Zee5 announced the second season Poison 2 which released on 16 October 2020.

== Episodes ==

| No. overall | No. in season | Title | Directed by | Concept & Story | Original release date |
| 1 | 1 | "The Hunter's Scent" | Jatin Wagle | Shiraz Ahmed | 19 April 2019 |
After his release from jail, Ranveer eliminates one of his enemies and moves to Goa. The Police Commissioner, who is on the verge of retirement, enlists DSP Vikram to nab Antonio Verghese, a notorious don from Goa. Meanwhile, sub-inspector Nandu investigates the murder committed by Ranveer.
| 2 | 2 | "The Web" | Jatin Wagle | Shiraz Ahmed | 19 April 2019 |
DSP Vikram readies his men to seize Antonio’s drug consignment. Ranveer purchases Cheetos club in Goa and is warned about the local don, Dominic.

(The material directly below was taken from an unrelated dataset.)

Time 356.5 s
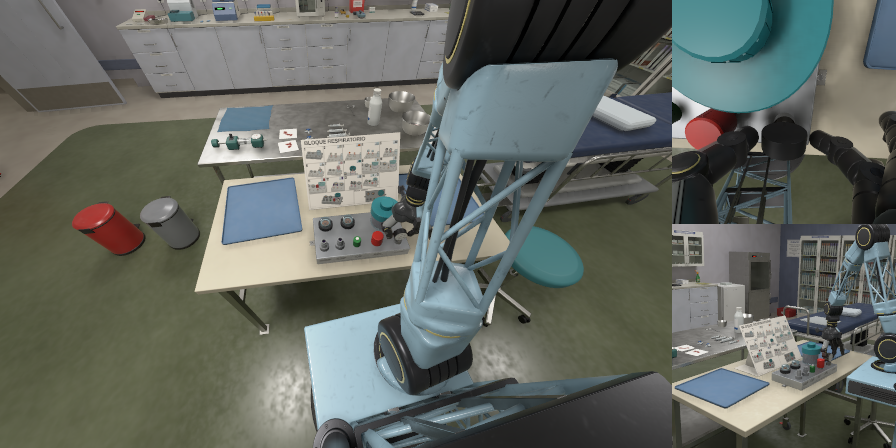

Meanwhile, Chris misbehaves with Jhanvi at a club before Ranveer comes to her rescue.
| 3 | 3 | "Shades" | Jatin Wagle | Shiraz Ahmed | 19 April 2019 |
While Vikram leaves for Mumbai to raid Horizon Infra, Ranveer takes advantage of his absence and tries to impress Vikram’s family members. Rani and her gang kill the broker and break into Ranveer’s house. Meanwhile, Natasha and Vikram land up in the same hotel room.
| 4 | 4 | "Stalking" | Jatin Wagle | Shiraz Ahmed | 19 April 2019 |
Ranveer reaches home and is shocked to see Vishram’s dead body and is threatened by Rani. Following Antonio’s orders, Domini kills Milind’s son. Vikram and Megha arrive for the reopening of Cheetos, now owned by Ranveer.

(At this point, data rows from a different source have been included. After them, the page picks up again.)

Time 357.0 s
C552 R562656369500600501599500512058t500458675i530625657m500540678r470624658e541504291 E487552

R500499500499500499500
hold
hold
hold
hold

| 5 | 5 | "The Game Begins" | Jatin Wagle | Shiraz Ahmed | 19 April 2019 |
At the Cheetos reopening party, Vikram and Megha celebrate their wedding anniversary. Later, Ranveer is threatened by Dominic and blackmailed by Rani. Ranveer secretly clones Vikram’s phone and strikes a deal with Sridhar to betray his boss, Antonio Verghese.
| 6 | 6 | "Tit for Tat" | Jatin Wagle | Shiraz Ahmed | 19 April 2019 |
While keeping an eye on Vikram’s family, Ranveer sees Jai Dixit and realises that he must do something about him soon. Vikram meets Natasha who gives him a tip about Antonio Verghese. Later, when Ashu, Jhanvi and Ranveer get high, Ashu feels insecure about Jhanvi and Ranveer’s closeness and takes a drastic step.
| 7 | 7 | "Confession" | Jatin Wagle | Shiraz Ahmed | 19 April 2019 |
While Vikram and Megha worry about Ashu, Jhanvi seeks Ranveer’s help to handle her. Rani continues to blackmail Ranveer and is later attacked at the hotel. Ranveer meets Dominic and shows him the murder video. Later, when Ranveer meets Vikram and his family, Vikram confronts Ranveer about his relationship with his sister and is shocked to know about Ranveer’s past.
| 8 | 8 | "The Rift" | Jatin Wagle | Shiraz Ahmed | 19 April 2019 |
Vikram asks Patil to find all the information related to Ranveer’s case and forbids his family from meeting Ranveer. The cops find Jai Dixit’s dead body which leads to a face-off between Vikram and Ranveer. With Sridhar’s help, Vikram manages to gather proof and arrest Antonio Verghese. Meanwhile, Rani joins hands with Dominic and Vikram and Megha have an argument over Ranveer.
| 9 | 9 | "Blackmail" | Jatin Wagle | Shiraz Ahmed | 19 April 2019 |
Ranveer is held captive in his own house and Jhanvi goes in search of him but they meet at a wrong time. When Antonio’s bail gets rejected, Vikram asks Natasha to leave the town, as her life gets complicated with problems. Meanwhile, Ranveer meets Jhanvi and reveals about his past. Natasha calls Megha home where Megha gets the shock of her life.
| 10 | 10 | "Trap" | Jatin Wagle | Shiraz Ahmed | 19 April 2019 |
Vikram gets furious and slaps Jhanvi for meeting Ranveer. Chris leaves with his gang to kill Ranveer but Rani interferes and stops them. Upset over his bail getting rejected, Verghese gets Vikram framed in a fake corruption case and Megha comes to bail him out. Using this opportunity, Ranveer kidnaps Vikram’s family.
| 11 | 11 | "Face Off" | Jatin Wagle | Shiraz Ahmed | 19 April 2019 |
Vikram gets furious to know that Ranveer spied on his family and has kidnapped them. Unable to contact his family, Vikram seeks help from the Commissioner. Finally, Ranveer calls Vikram to an isolated guest house where the family is being held captive. Will Vikram manage to save his family?